Либералы заполонили Вестминстерский дворец, и Его Величество король обратился к лидеру партии с просьбой сформировать правительство. Кабинет в Форин-офисе освободился, и на Даунинг-стрит раздался звонок из Брюсселя; премьер-министру назвали только одну фамилию. Старый любитель гребли, уже десять лет сидевший в «Треугольном доме», своего добился.
Иоанну позвонили, когда он заканчивал «Бесконечную весну». Светило яркое солнце, на улице потеплело; он сидел в своей детской комнате, переоборудованной в рабочий кабинет, и смотрел, как белое поле на мониторе заполняется цепочками букв, образующих слова и предложения. Он подошёл к концу. Он мог писать эту книгу всю жизнь, но — четыре года спустя — понял, что пора поставить точку.
Ему помешали.
Он согласился на предложение, а когда связь оборвалась, в раздражении бросил коммуникатор на стол и обхватил голову руками. Он потерял мысль. Оставалась всего пара абзацев, а он потерял мысль. «Повседневная суета опять отняла у меня тебя, рыжая, — подумал он, — твой ускользающий образ… Будьте вы все прокляты!»
Он засмеялся. Мемуары о войне в Таиланде превратились в полуфантастические воспоминания, счастливую сказку об их жизни с Мэри, слегка сдобренной сверху — для интереса — военными приключениями и рассуждениями о добре и зле; Иоанн пролистал текст и увидел, что многие фразы почти целиком позаимствованы из «Конституции сердца». Видимо, «Бесконечная весна» — это его собственная Конституция, Конституция его сердца.
Так и следует закончить? В таком случае, почему он переживает, как будто слова не сами перебегут на экран прямиком из его головы?
«Это было лучшее из всех времён, это было худшее из всех времён; это был век мудрости, это был век глупости; это была эпоха веры, это была эпоха безверия, это были годы света, это были годы мрака; это была весна надежд, это была зима отчаяния, у нас было всё впереди, у нас не было ничего впереди; все мы стремительно мчались в Рай, все мы стремительно мчались в Ад», — написал Иоанн по памяти и не поставил кавычек. Будут придираться, подумал он, ну и плевать, какое до них дело?!

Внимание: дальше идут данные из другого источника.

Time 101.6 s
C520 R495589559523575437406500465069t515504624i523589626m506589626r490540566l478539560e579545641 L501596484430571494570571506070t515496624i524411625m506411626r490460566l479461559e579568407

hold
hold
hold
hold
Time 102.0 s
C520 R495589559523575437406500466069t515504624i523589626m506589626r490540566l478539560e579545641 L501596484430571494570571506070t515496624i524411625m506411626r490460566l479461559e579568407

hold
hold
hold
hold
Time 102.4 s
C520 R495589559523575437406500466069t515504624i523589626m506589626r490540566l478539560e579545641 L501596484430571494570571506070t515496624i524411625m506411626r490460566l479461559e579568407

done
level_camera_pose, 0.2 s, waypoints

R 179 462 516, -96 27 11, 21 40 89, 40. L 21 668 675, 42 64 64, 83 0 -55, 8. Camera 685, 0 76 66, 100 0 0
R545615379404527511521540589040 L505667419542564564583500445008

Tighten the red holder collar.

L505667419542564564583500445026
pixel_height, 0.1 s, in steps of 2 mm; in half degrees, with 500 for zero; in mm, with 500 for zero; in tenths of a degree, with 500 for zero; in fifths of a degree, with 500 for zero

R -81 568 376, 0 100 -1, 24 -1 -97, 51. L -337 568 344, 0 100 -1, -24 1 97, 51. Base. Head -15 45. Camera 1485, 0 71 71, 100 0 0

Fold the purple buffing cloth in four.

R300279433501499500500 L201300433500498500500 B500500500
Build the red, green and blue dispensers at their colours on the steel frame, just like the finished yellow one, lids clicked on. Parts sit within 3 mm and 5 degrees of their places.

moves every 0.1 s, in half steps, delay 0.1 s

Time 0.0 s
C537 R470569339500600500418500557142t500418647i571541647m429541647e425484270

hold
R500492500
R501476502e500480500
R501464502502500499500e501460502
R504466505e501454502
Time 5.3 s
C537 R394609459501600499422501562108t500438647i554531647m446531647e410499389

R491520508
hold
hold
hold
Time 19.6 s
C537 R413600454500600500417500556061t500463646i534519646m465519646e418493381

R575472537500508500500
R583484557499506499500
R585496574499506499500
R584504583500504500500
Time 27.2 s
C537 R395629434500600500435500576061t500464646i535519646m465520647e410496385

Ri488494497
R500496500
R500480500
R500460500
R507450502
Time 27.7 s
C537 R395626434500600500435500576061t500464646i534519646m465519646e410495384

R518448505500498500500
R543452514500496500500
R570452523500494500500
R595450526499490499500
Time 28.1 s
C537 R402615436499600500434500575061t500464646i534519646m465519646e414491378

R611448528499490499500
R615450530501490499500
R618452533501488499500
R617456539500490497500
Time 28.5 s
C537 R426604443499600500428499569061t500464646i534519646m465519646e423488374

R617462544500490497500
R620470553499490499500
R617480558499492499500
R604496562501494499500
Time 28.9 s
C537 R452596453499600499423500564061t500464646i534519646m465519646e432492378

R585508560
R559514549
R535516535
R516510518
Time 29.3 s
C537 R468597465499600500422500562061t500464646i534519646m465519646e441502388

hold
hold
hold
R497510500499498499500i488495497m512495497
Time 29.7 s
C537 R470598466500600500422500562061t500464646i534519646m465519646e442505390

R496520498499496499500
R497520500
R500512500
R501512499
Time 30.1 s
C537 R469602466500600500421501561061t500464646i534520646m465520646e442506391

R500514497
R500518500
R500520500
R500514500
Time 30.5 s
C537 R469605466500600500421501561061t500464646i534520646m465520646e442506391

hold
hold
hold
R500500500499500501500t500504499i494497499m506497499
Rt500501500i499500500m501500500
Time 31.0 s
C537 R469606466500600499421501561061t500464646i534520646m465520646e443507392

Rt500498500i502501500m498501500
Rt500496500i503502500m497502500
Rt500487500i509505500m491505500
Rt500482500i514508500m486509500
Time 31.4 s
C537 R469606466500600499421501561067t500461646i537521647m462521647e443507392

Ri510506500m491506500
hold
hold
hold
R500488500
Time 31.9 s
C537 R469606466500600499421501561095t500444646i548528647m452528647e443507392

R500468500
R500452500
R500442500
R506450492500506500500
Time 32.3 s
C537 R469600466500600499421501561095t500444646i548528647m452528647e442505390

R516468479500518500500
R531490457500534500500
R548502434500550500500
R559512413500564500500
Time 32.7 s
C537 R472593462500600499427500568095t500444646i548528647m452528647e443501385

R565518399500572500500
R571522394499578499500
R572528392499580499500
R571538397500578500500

«Диккенс сказал хорошо, — написал он. — Но я попытаюсь лучше. Это действительно было лучшее из всех времён — и я хотел, чтобы вы ощутили, какие чувства бурлили в нас, когда Великая Коалиция вторглась в Таиланд и взяла в плен диктатора Нгау, навсегда разрушив представление о том, что правитель может делать со своими поданными всё, что ему вздумается. Это была эпоха веры — вдохновлённые многонациональным войском, выступившим против порождения чистого зла, мы узнали, что несправедливости в этом мире пришёл конец: злу наконец-то объявлен беспощадный бой.
Это были годы света — когда я жил с Мэри на Малхолланд Драйв и радовался каждой секунде, и это была весна надежды, потому что я верил, что всё ещё впереди и наша с ней история только начинается; но мы, не замечая, как крутится планета, мчались прочь — Мэри мчалась в Рай, на уготованный ей рядом с Беатриче ангельский престол, а я — в Ад, потому что жизнь без неё стала сплошным адом, и я боялся подниматься на небоскрёбы или оставаться один в комнате, где лежал нож или опасная бритва.
Но это не было худшее изо всех времён, это не был век глупости, это не была эпоха безверия, это не были годы мрака и это не была зима отчаяния. Это была наша с Мэри Бесконечная весна, и каждый раз, закрывая глаза, я снова переношусь туда, в наш дом на Малхолланд Драйв, — я слышу, как ветер щекочет деревья, как лужайка пахнет свежескошенной травой.